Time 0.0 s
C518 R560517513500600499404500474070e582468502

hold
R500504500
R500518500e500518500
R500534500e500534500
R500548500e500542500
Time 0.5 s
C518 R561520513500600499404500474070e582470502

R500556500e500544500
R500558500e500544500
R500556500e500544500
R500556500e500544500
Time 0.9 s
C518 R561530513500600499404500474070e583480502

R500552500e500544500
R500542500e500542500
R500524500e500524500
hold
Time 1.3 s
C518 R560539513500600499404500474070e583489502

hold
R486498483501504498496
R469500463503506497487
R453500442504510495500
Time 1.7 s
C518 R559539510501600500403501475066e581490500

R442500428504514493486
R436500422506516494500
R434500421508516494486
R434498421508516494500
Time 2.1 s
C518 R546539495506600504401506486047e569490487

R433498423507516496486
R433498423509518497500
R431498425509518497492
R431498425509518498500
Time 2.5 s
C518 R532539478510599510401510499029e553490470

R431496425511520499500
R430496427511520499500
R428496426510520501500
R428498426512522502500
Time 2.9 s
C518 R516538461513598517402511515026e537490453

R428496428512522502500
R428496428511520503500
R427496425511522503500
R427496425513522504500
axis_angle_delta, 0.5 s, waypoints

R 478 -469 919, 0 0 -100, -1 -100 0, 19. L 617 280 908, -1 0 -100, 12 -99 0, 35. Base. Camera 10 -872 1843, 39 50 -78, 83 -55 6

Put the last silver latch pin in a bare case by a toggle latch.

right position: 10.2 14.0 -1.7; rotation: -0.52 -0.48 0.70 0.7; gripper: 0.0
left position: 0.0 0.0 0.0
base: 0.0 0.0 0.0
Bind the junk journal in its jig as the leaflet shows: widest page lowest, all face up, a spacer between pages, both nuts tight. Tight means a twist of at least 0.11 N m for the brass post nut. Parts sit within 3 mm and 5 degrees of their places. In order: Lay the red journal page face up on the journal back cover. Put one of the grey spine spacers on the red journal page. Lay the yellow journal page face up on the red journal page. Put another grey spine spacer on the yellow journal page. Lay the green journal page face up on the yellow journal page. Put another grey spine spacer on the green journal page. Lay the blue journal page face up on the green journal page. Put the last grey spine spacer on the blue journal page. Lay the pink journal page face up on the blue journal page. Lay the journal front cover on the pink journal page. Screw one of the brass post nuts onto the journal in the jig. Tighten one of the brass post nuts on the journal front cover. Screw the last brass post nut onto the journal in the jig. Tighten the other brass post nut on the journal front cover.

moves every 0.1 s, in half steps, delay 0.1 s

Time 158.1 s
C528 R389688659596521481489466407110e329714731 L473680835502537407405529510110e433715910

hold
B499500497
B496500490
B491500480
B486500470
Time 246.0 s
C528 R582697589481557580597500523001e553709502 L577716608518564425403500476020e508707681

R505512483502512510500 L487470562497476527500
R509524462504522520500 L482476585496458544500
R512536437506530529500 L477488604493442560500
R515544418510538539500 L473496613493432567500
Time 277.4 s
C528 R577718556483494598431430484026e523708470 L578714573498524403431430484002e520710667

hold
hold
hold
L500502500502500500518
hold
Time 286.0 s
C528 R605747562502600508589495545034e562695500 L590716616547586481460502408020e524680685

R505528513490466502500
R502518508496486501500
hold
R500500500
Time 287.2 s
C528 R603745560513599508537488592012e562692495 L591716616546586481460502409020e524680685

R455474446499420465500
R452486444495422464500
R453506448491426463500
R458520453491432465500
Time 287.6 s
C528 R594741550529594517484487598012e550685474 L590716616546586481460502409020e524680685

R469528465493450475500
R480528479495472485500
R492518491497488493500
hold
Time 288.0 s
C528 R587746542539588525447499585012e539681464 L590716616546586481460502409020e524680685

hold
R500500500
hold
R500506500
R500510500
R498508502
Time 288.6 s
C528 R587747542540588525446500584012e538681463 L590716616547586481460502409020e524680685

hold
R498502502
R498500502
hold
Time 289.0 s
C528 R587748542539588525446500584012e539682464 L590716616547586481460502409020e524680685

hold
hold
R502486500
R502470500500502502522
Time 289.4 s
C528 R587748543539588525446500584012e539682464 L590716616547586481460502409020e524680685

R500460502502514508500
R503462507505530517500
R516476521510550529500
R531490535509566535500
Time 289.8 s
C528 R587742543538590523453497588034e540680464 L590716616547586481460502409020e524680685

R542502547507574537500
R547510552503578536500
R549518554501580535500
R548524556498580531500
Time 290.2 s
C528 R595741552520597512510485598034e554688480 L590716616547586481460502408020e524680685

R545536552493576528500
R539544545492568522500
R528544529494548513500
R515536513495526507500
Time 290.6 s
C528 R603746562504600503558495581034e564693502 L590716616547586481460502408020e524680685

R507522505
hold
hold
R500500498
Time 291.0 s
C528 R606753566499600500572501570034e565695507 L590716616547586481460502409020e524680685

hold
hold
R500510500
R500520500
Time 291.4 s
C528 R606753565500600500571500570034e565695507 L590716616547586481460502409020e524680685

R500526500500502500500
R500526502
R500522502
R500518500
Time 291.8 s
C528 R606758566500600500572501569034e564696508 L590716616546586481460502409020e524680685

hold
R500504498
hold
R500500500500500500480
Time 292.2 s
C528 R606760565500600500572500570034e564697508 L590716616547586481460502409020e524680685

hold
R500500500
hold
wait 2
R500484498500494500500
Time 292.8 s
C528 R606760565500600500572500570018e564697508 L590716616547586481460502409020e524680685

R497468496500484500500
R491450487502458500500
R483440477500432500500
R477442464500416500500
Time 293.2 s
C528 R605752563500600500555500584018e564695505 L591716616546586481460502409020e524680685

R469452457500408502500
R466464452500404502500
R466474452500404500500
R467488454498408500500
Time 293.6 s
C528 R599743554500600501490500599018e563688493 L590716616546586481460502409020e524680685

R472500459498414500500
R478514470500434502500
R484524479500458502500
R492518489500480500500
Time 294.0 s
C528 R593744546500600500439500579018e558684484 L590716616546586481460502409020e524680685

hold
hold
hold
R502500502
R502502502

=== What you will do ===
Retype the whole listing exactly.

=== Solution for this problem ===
Time 0.0 s
C518 R560517513500600499404500474070e582468502

hold
R500504500
R500518500e500518500
R500534500e500534500
R500548500e500542500
Time 0.5 s
C518 R561520513500600499404500474070e582470502

R500556500e500544500
R500558500e500544500
R500556500e500544500
R500556500e500544500
Time 0.9 s
C518 R561530513500600499404500474070e583480502

R500552500e500544500
R500542500e500542500
R500524500e500524500
hold
Time 1.3 s
C518 R560539513500600499404500474070e583489502

hold
R486498483501504498496
R469500463503506497487
R453500442504510495500
Time 1.7 s
C518 R559539510501600500403501475066e581490500

R442500428504514493486
R436500422506516494500
R434500421508516494486
R434498421508516494500
Time 2.1 s
C518 R546539495506600504401506486047e569490487

R433498423507516496486
R433498423509518497500
R431498425509518497492
R431498425509518498500
Time 2.5 s
C518 R532539478510599510401510499029e553490470

R431496425511520499500
R430496427511520499500
R428496426510520501500
R428498426512522502500
Time 2.9 s
C518 R516538461513598517402511515026e537490453

R428496428512522502500
R428496428511520503500
R427496425511522503500
R427496425513522504500
axis_angle_delta, 0.5 s, waypoints

R 478 -469 919, 0 0 -100, -1 -100 0, 19. L 617 280 908, -1 0 -100, 12 -99 0, 35. Base. Camera 10 -872 1843, 39 50 -78, 83 -55 6

Put the last silver latch pin in a bare case by a toggle latch.

right position: 10.2 14.0 -1.7; rotation: -0.52 -0.48 0.70 0.7; gripper: 0.0
left position: 0.0 0.0 0.0
base: 0.0 0.0 0.0
Bind the junk journal in its jig as the leaflet shows: widest page lowest, all face up, a spacer between pages, both nuts tight. Tight means a twist of at least 0.11 N m for the brass post nut. Parts sit within 3 mm and 5 degrees of their places. In order: Lay the red journal page face up on the journal back cover. Put one of the grey spine spacers on the red journal page. Lay the yellow journal page face up on the red journal page. Put another grey spine spacer on the yellow journal page. Lay the green journal page face up on the yellow journal page. Put another grey spine spacer on the green journal page. Lay the blue journal page face up on the green journal page. Put the last grey spine spacer on the blue journal page. Lay the pink journal page face up on the blue journal page. Lay the journal front cover on the pink journal page. Screw one of the brass post nuts onto the journal in the jig. Tighten one of the brass post nuts on the journal front cover. Screw the last brass post nut onto the journal in the jig. Tighten the other brass post nut on the journal front cover.

moves every 0.1 s, in half steps, delay 0.1 s

Time 158.1 s
C528 R389688659596521481489466407110e329714731 L473680835502537407405529510110e433715910

hold
B499500497
B496500490
B491500480
B486500470
Time 246.0 s
C528 R582697589481557580597500523001e553709502 L577716608518564425403500476020e508707681

R505512483502512510500 L487470562497476527500
R509524462504522520500 L482476585496458544500
R512536437506530529500 L477488604493442560500
R515544418510538539500 L473496613493432567500
Time 277.4 s
C528 R577718556483494598431430484026e523708470 L578714573498524403431430484002e520710667

hold
hold
hold
L500502500502500500518
hold
Time 286.0 s
C528 R605747562502600508589495545034e562695500 L590716616547586481460502408020e524680685

R505528513490466502500
R502518508496486501500
hold
R500500500
Time 287.2 s
C528 R603745560513599508537488592012e562692495 L591716616546586481460502409020e524680685

R455474446499420465500
R452486444495422464500
R453506448491426463500
R458520453491432465500
Time 287.6 s
C528 R594741550529594517484487598012e550685474 L590716616546586481460502409020e524680685

R469528465493450475500
R480528479495472485500
R492518491497488493500
hold
Time 288.0 s
C528 R587746542539588525447499585012e539681464 L590716616546586481460502409020e524680685

hold
R500500500
hold
R500506500
R500510500
R498508502
Time 288.6 s
C528 R587747542540588525446500584012e538681463 L590716616547586481460502409020e524680685

hold
R498502502
R498500502
hold
Time 289.0 s
C528 R587748542539588525446500584012e539682464 L590716616547586481460502409020e524680685

hold
hold
R502486500
R502470500500502502522
Time 289.4 s
C528 R587748543539588525446500584012e539682464 L590716616547586481460502409020e524680685

R500460502502514508500
R503462507505530517500
R516476521510550529500
R531490535509566535500
Time 289.8 s
C528 R587742543538590523453497588034e540680464 L590716616547586481460502409020e524680685

R542502547507574537500
R547510552503578536500
R549518554501580535500
R548524556498580531500
Time 290.2 s
C528 R595741552520597512510485598034e554688480 L590716616547586481460502408020e524680685

R545536552493576528500
R539544545492568522500
R528544529494548513500
R515536513495526507500
Time 290.6 s
C528 R603746562504600503558495581034e564693502 L590716616547586481460502408020e524680685

R507522505
hold
hold
R500500498
Time 291.0 s
C528 R606753566499600500572501570034e565695507 L590716616547586481460502409020e524680685

hold
hold
R500510500
R500520500
Time 291.4 s
C528 R606753565500600500571500570034e565695507 L590716616547586481460502409020e524680685

R500526500500502500500
R500526502
R500522502
R500518500
Time 291.8 s
C528 R606758566500600500572501569034e564696508 L590716616546586481460502409020e524680685

hold
R500504498
hold
R500500500500500500480
Time 292.2 s
C528 R606760565500600500572500570034e564697508 L590716616547586481460502409020e524680685

hold
R500500500
hold
wait 2
R500484498500494500500
Time 292.8 s
C528 R606760565500600500572500570018e564697508 L590716616547586481460502409020e524680685

R497468496500484500500
R491450487502458500500
R483440477500432500500
R477442464500416500500
Time 293.2 s
C528 R605752563500600500555500584018e564695505 L591716616546586481460502409020e524680685

R469452457500408502500
R466464452500404502500
R466474452500404500500
R467488454498408500500
Time 293.6 s
C528 R599743554500600501490500599018e563688493 L590716616546586481460502409020e524680685

R472500459498414500500
R478514470500434502500
R484524479500458502500
R492518489500480500500
Time 294.0 s
C528 R593744546500600500439500579018e558684484 L590716616546586481460502409020e524680685

hold
hold
hold
R502500502
R502502502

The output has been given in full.